Like all good developers, I’m lazy. I follow the DRY principle.  On my current project, that means using our Oracle schema as the design of record, and then using iBATOR to generate our DAOs and transfer objects.  It also means extracting documentation out of Oracle.

One of my co-workers, Phil, found a very nice tool called Oradoclet that grabs the metadata and code from an Oracle database and outputs it in a Javadoc like form (see the example).   Unfortunately, it’s limited to Oracle, and apparently hasn’t been maintained in a few years.

It works quite nicely for our purposes now, and Phil and I are talking about reviving the project to expand it to other databases.  Our ultimate goal (a long way off) is a project-wide meta-data management system, that links the Java elements to the database objects (and ideally to requirements, UI screens, etc.)  We’ll see how that turns out.

After going into a demo blind last week (bad idea!) and having our application fail on the demo laptop (big surprise!), I had to figure out why our application completely refused to work using Internet Explorer 6.  Turns out that IE 6 is totally flummoxed by the HTML <button> tag.  If you have more than one a page, IE submits all the buttons - so in our case, the last one was winning.

I had forced Apache Beehive to display all the buttons using the <button> tag so I could take advantage of setting a global style.  Obviously that was now out of the question.  I had to switch back to using <input type=”button”> tags (by removing the Beehive attibute renderAsButton=”true”) and apply a style to each of them.  Crisis averted, but only after an embarassing incident in front of the customer.

P.S. The problem is resolved in IE7 - where we’d been doing all of our IE testing.

In one of my current projects, my application has some pretty strict security requirements.  It’s designed so that only a small piece of the functionality is available to external users, while the full application can only be accessed by internal and partner users.  To ensure that the line isn’t breached, we’ve set up two parallel environments - the private side runs on the same servers as the rest of the internal applications with the public side isolated from the more secure internal applications.  This isn’t really anything that out of the ordinary.

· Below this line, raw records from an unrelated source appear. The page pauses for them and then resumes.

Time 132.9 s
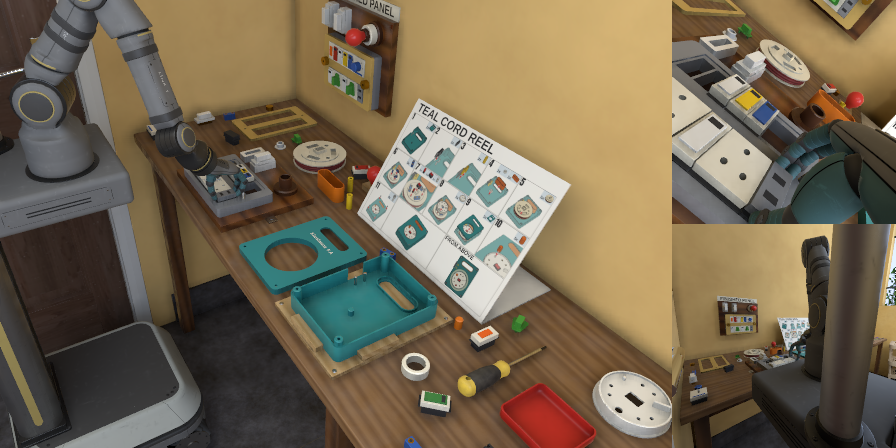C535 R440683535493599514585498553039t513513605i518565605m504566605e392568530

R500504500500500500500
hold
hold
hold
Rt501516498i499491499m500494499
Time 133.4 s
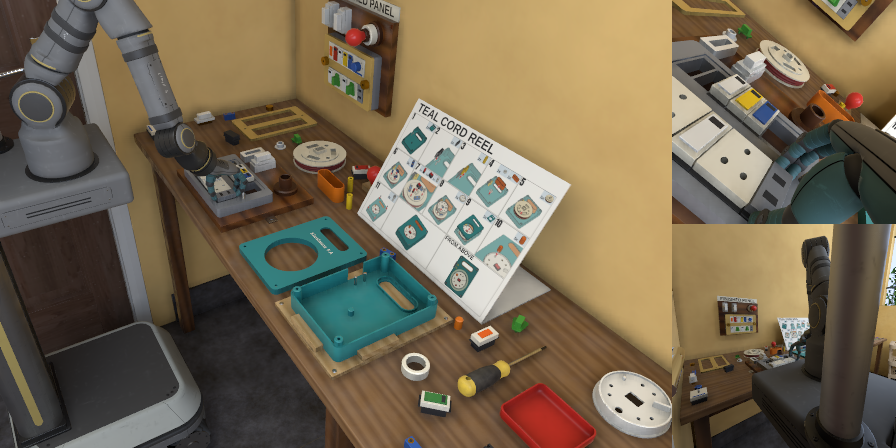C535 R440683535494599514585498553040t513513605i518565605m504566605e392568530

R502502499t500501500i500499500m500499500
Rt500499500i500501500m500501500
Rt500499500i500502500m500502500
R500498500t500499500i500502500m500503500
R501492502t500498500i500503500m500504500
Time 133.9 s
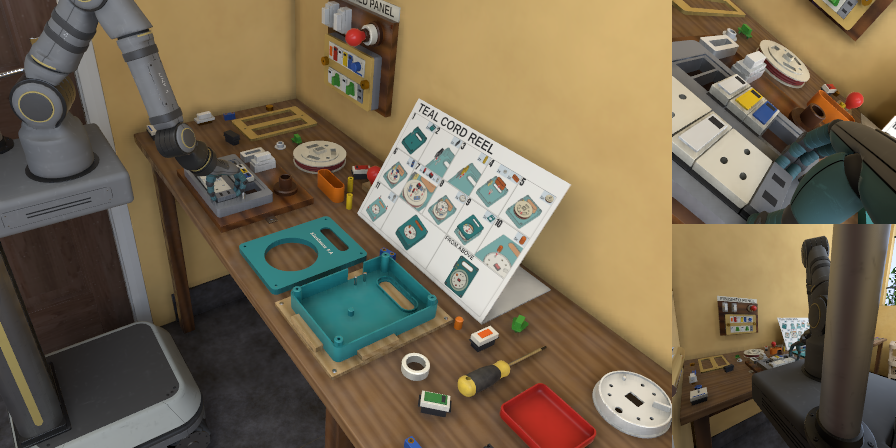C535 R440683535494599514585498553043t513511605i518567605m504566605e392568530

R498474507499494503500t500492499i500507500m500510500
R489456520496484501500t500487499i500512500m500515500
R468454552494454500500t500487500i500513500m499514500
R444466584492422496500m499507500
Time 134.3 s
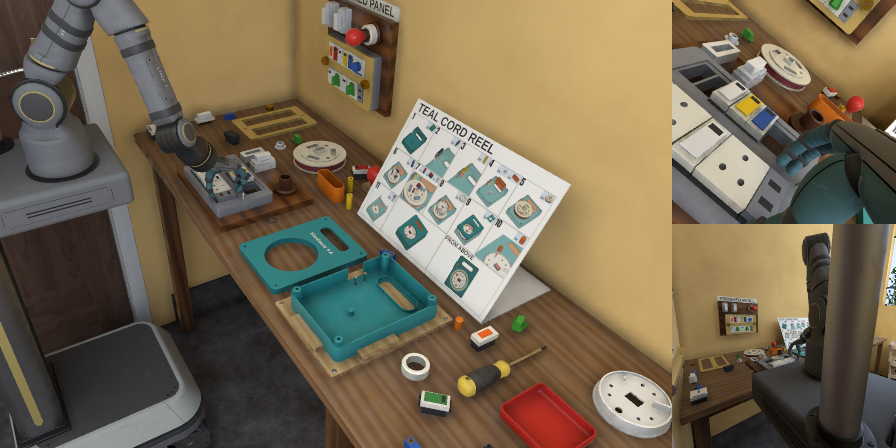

Obviously we’ve got authentication and authorization procedures on the public side to ensure that users only see only what they’re allowed to see.  But is there a way to be even safer?  What if our public application included only the functionality that the public can see?

That’s exactly what we’ve done.  Our build script, which I’ll cover in more detail in a future post, allows us to declare Java packages to exclude from the public application package.  In the build.xml for each project, we optionally include an Ant property called “exclude.public” that contains a comma separated list of packages to exclude.

<property name="public.exclude" value="com/mycompany/myapp/packagea/**,
              com/mycompany/myapp/packageb/**,
              com/mycompany/myapp/packagec/**"/>

We’re using the Ant-contrib library to get real conditional logic within our Ant scripts, to make it easier to provide a default value for our properties in case we’d like to publish the full application.

    <target name="public-only">
        <if>
            <isset property="exclude.private"></isset>
            <then>
                <property name="excluded.files" value="${public.exclude}"/>
                <property name="dist.subdir" value="public/"/>
            </then>
            <else>
                <property name="excluded.files" value=""/>
                <property name="dist.subdir" value=""/>
            </else>
        </if>
    </target>

If we indicate we only want to build the public application, the public.exclude property becomes the value for the “excludes” attribute of the javac task - completely removing the code from the public application.

<javac srcdir="${src.dir}" destdir="${classes.dir}"
        classpathref="lib.path.id" debug="true"
        excludes="${excluded.files}"></javac>

Since the final package doesn’t even contain the dangerous code, we’ve made it impossible to execute even if all our other security fails us (unless of course we deploy the wrong package to the server).